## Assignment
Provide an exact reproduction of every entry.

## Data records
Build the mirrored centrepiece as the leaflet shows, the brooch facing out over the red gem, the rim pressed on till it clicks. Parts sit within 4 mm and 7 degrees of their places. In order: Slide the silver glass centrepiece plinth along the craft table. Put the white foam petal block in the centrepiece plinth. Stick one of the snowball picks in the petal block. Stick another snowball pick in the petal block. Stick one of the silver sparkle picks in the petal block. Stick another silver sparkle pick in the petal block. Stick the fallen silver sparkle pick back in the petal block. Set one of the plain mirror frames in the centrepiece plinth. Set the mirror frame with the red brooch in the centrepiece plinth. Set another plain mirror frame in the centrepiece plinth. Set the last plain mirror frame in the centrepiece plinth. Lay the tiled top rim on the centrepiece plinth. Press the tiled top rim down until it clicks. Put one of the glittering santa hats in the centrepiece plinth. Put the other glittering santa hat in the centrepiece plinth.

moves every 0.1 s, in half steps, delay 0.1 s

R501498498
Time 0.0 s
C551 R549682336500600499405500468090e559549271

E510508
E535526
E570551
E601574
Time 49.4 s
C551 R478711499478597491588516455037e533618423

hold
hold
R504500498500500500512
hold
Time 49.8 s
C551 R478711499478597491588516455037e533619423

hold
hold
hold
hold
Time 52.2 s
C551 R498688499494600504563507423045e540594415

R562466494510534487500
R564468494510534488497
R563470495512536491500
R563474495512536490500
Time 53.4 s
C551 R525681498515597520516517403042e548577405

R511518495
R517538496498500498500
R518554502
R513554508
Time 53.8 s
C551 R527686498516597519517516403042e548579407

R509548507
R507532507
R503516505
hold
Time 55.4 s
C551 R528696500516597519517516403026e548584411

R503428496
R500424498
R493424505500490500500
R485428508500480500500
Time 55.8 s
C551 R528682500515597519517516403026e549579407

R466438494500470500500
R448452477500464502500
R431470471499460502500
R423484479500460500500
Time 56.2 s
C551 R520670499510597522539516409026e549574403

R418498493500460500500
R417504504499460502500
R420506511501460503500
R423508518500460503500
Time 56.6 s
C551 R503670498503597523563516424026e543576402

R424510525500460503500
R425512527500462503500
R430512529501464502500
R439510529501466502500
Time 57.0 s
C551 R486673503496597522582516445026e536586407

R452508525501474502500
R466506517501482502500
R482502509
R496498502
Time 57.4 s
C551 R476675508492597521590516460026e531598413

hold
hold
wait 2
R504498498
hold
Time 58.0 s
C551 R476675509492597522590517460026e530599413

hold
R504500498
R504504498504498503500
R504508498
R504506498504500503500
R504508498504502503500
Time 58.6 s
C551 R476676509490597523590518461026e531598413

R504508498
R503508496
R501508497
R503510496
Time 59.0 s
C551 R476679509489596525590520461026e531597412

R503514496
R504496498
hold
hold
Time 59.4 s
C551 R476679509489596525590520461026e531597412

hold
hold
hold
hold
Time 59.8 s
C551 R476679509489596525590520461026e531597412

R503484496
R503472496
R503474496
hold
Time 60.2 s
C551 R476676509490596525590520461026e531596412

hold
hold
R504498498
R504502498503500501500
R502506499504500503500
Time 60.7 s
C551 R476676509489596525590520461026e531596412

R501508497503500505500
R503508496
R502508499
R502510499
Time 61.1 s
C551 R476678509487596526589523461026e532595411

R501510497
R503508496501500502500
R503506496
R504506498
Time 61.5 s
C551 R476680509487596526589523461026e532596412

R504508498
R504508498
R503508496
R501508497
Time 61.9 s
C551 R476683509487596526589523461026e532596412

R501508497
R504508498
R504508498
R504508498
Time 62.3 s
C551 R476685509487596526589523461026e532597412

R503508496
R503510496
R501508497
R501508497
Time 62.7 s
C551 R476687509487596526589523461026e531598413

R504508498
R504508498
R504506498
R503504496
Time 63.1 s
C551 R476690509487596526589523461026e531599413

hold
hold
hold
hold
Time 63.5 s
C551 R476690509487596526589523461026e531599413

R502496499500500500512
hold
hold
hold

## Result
Build the mirrored centrepiece as the leaflet shows, the brooch facing out over the red gem, the rim pressed on till it clicks. Parts sit within 4 mm and 7 degrees of their places. In order: Slide the silver glass centrepiece plinth along the craft table. Put the white foam petal block in the centrepiece plinth. Stick one of the snowball picks in the petal block. Stick another snowball pick in the petal block. Stick one of the silver sparkle picks in the petal block. Stick another silver sparkle pick in the petal block. Stick the fallen silver sparkle pick back in the petal block. Set one of the plain mirror frames in the centrepiece plinth. Set the mirror frame with the red brooch in the centrepiece plinth. Set another plain mirror frame in the centrepiece plinth. Set the last plain mirror frame in the centrepiece plinth. Lay the tiled top rim on the centrepiece plinth. Press the tiled top rim down until it clicks. Put one of the glittering santa hats in the centrepiece plinth. Put the other glittering santa hat in the centrepiece plinth.

moves every 0.1 s, in half steps, delay 0.1 s

R501498498
Time 0.0 s
C551 R549682336500600499405500468090e559549271

E510508
E535526
E570551
E601574
Time 49.4 s
C551 R478711499478597491588516455037e533618423

hold
hold
R504500498500500500512
hold
Time 49.8 s
C551 R478711499478597491588516455037e533619423

hold
hold
hold
hold
Time 52.2 s
C551 R498688499494600504563507423045e540594415

R562466494510534487500
R564468494510534488497
R563470495512536491500
R563474495512536490500
Time 53.4 s
C551 R525681498515597520516517403042e548577405

R511518495
R517538496498500498500
R518554502
R513554508
Time 53.8 s
C551 R527686498516597519517516403042e548579407

R509548507
R507532507
R503516505
hold
Time 55.4 s
C551 R528696500516597519517516403026e548584411

R503428496
R500424498
R493424505500490500500
R485428508500480500500
Time 55.8 s
C551 R528682500515597519517516403026e549579407

R466438494500470500500
R448452477500464502500
R431470471499460502500
R423484479500460500500
Time 56.2 s
C551 R520670499510597522539516409026e549574403

R418498493500460500500
R417504504499460502500
R420506511501460503500
R423508518500460503500
Time 56.6 s
C551 R503670498503597523563516424026e543576402

R424510525500460503500
R425512527500462503500
R430512529501464502500
R439510529501466502500
Time 57.0 s
C551 R486673503496597522582516445026e536586407

R452508525501474502500
R466506517501482502500
R482502509
R496498502
Time 57.4 s
C551 R476675508492597521590516460026e531598413

hold
hold
wait 2
R504498498
hold
Time 58.0 s
C551 R476675509492597522590517460026e530599413

hold
R504500498
R504504498504498503500
R504508498
R504506498504500503500
R504508498504502503500
Time 58.6 s
C551 R476676509490597523590518461026e531598413

R504508498
R503508496
R501508497
R503510496
Time 59.0 s
C551 R476679509489596525590520461026e531597412

R503514496
R504496498
hold
hold
Time 59.4 s
C551 R476679509489596525590520461026e531597412

hold
hold
hold
hold
Time 59.8 s
C551 R476679509489596525590520461026e531597412

R503484496
R503472496
R503474496
hold
Time 60.2 s
C551 R476676509490596525590520461026e531596412

hold
hold
R504498498
R504502498503500501500
R502506499504500503500
Time 60.7 s
C551 R476676509489596525590520461026e531596412

R501508497503500505500
R503508496
R502508499
R502510499
Time 61.1 s
C551 R476678509487596526589523461026e532595411

R501510497
R503508496501500502500
R503506496
R504506498
Time 61.5 s
C551 R476680509487596526589523461026e532596412

R504508498
R504508498
R503508496
R501508497
Time 61.9 s
C551 R476683509487596526589523461026e532596412

R501508497
R504508498
R504508498
R504508498
Time 62.3 s
C551 R476685509487596526589523461026e532597412

R503508496
R503510496
R501508497
R501508497
Time 62.7 s
C551 R476687509487596526589523461026e531598413

R504508498
R504508498
R504506498
R503504496
Time 63.1 s
C551 R476690509487596526589523461026e531599413

hold
hold
hold
hold
Time 63.5 s
C551 R476690509487596526589523461026e531599413

R502496499500500500512
hold
hold
hold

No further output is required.